For travelers crossing the Channel, Eurotunnel Le Shuttle remains a strict auto-train service: you drive your car onto the shuttle and retrieve it on the other side of the tunnel.
These examples show that the concept has not disappeared everywhere. In France, the question of reviving it is the subject of structured discussions.
Reviving the auto-train in France: where is the project now?
The FNAUT (National Federation of Transport User Associations) and the AUTAUT association advocate for the reopening of an auto-train service on major French routes, including Paris-Marseille. Their advocacy is based on a study published in December 2024 by The Shift Project.

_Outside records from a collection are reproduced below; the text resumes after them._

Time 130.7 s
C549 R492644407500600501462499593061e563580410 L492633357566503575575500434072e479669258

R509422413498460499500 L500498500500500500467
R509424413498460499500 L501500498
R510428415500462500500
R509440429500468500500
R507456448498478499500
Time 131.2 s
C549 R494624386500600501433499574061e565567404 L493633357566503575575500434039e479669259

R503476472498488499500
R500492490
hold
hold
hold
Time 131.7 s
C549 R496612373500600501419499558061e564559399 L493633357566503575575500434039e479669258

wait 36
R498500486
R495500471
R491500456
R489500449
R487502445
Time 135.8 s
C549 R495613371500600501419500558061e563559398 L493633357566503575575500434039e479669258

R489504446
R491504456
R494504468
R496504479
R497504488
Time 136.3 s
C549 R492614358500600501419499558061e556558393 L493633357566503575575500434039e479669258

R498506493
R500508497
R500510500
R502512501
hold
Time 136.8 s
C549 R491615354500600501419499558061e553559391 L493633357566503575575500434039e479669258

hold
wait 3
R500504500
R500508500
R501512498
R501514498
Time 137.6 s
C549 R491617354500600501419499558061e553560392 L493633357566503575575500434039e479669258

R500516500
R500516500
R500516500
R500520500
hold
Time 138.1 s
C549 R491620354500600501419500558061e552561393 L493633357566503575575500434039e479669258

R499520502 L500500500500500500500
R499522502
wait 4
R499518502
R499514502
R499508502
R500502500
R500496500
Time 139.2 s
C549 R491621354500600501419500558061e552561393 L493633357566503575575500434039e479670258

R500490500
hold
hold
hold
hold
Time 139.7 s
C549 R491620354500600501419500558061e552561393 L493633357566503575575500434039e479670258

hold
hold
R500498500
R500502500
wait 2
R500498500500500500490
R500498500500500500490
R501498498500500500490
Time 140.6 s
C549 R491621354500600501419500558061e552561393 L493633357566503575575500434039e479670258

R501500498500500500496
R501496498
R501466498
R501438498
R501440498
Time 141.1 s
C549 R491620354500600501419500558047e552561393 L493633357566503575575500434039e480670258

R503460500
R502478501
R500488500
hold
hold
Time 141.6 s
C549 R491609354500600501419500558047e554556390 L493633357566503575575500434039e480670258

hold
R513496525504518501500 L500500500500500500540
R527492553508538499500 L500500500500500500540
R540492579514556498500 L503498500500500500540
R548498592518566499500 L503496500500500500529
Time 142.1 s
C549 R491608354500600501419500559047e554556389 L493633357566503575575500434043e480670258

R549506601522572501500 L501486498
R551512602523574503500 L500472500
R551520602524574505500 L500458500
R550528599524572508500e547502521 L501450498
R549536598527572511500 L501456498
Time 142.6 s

This study concludes that the auto-train presents a significant climate benefit for journeys over 600 km. Paris-Marseille, with its approximately 775 km by road, fully falls into this category.

The analysis goes beyond a simple price comparison of the ticket. It incorporates the full cost to society: CO2 emissions, local pollution, road congestion. According to this report, the overall cost of an auto-train would be lower than that of individual car travel for most family configurations on a route like Paris-Marseille.
Why does this data matter? Because most online comparisons only consider the price paid by the traveler (ticket versus fuel and tolls). This approach ignores the costs borne by society, which ultimately weigh on public finances and thus on taxpayers.
Barriers to reopening
Reviving such a service requires heavy investments: acquiring new car-carrying wagons, adapting loading platforms at stations, and especially securing available rail paths on a network already saturated during peak hours.
No official timeline has been announced by SNCF or the Ministry of Transport. The project remains at the study and advocacy stage.
Comparing options for a Paris-Marseille trip with your car
While waiting for a possible revival, here are the available solutions for traveling with your vehicle between Paris and Marseille:
- Hiflow via SNCF Connect: vehicle transport by a driver, you take the train on your side. Booking on the SNCF Connect website
- Personal driving: A6 then A7 highway, with tolls and fuel. Expect several hours of driving depending on traffic
- Train only plus local rental: TGV Paris-Marseille in a few hours, then renting a vehicle upon arrival if necessary
The choice depends on the length of stay. For a week or more in the south, having your own car on-site justifies the extra cost of transport. For a long weekend, local rental will often be simpler and cheaper.
The auto-train service as it existed may not return in its historical form. The work of FNAUT and the Shift Project shows that the need remains real, but the response now involves hybrid formulas that combine rail transport and road conveyance.